Anyone with a computer or a cell phone can access the survey, Harrison said on Monday’s TownTalk. Find it here: https://survey.sogolytics.com/r/GN8UoSat
Paper copies also are available by calling GVPH’s Oxford office at 919.693.2141.
The most recent community health assessment, completed in 2021, revealed that folks are interested in affordable health care options, focusing on the health and safety of youth and substance use prevention and treatment options.
Having those three priorities helps Harrison and others focus attention – and money – on areas that are important to folks locally.
“It is really critical that we figure out priorities,” Harrison said. “It is your chance, as our community, to tell us really what’s important to you and what you want us to focus our limited resources on.”

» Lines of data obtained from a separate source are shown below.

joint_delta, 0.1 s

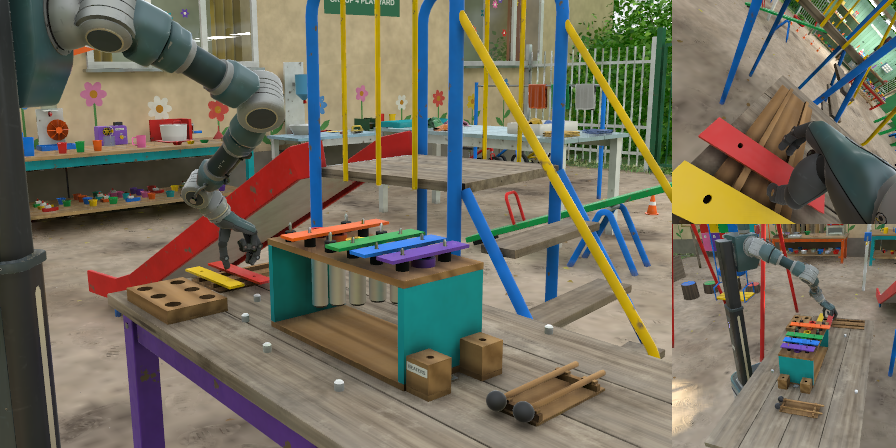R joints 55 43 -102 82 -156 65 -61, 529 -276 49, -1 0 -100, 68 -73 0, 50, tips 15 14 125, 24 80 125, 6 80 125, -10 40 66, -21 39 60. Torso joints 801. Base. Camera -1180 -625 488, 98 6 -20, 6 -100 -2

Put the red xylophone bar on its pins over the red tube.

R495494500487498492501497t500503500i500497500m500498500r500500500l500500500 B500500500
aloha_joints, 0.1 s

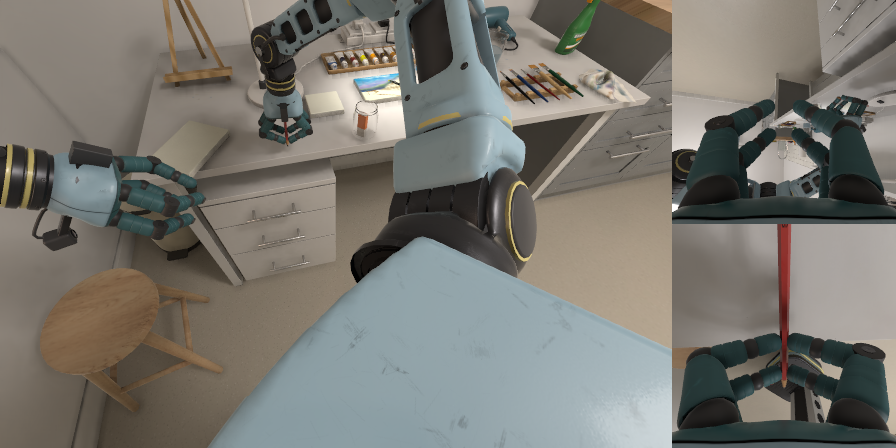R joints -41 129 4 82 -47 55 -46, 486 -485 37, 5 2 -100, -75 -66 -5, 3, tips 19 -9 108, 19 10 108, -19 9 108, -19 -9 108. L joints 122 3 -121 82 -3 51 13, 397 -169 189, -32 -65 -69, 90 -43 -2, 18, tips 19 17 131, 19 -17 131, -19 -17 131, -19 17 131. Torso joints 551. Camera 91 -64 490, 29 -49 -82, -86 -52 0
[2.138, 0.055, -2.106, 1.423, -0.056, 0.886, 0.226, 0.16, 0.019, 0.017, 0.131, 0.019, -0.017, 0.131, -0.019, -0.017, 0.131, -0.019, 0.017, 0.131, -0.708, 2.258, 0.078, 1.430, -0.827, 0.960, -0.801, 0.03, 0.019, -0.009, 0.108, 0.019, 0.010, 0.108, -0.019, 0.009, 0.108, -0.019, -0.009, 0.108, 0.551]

Using data from the community health assessment helps Harrison and her team focus on the right issues, she said.
She hopes to get about 500 completed surveys from each county.
“We don’t do anything in public health without community at our side and as our focus,” Harrison said. “It is the thing we love. We do take everybody’s opinion seriously and make sure that we capture it regularly so that we make the right kind of progress for our local comm, not just what’s happening everywhere else in the world.”
“We welcome everyone’s opinion, in every different neighborhood and crossroad” from retirees to youth, Harrison said she wants the community health assessment to capture different opinions and perspectives.
The survey is anonymous, and Harrison said participants have the option to skip questions they don’t want to answer and complete the survey over more than one sitting. The survey will most likely be open until July 11 to make sure people have enough time to go through it.
“Health is critical for all the things we do in life. If we’re not healthy, we can’t be productive, word-hard citizens…we can’t be good family members, we can’t be safe drivers…all the things go back to our health. We’re proud to be your folks working on that every day.”